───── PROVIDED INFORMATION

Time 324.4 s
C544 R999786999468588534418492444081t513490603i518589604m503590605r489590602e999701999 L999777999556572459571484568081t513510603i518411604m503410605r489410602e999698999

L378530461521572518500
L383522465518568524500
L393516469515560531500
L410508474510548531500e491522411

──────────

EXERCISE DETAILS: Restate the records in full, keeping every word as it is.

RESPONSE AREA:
Time 324.4 s
C544 R999786999468588534418492444081t513490603i518589604m503590605r489590602e999701999 L999777999556572459571484568081t513510603i518411604m503410605r489410602e999698999

L378530461521572518500
L383522465518568524500
L393516469515560531500
L410508474510548531500e491522411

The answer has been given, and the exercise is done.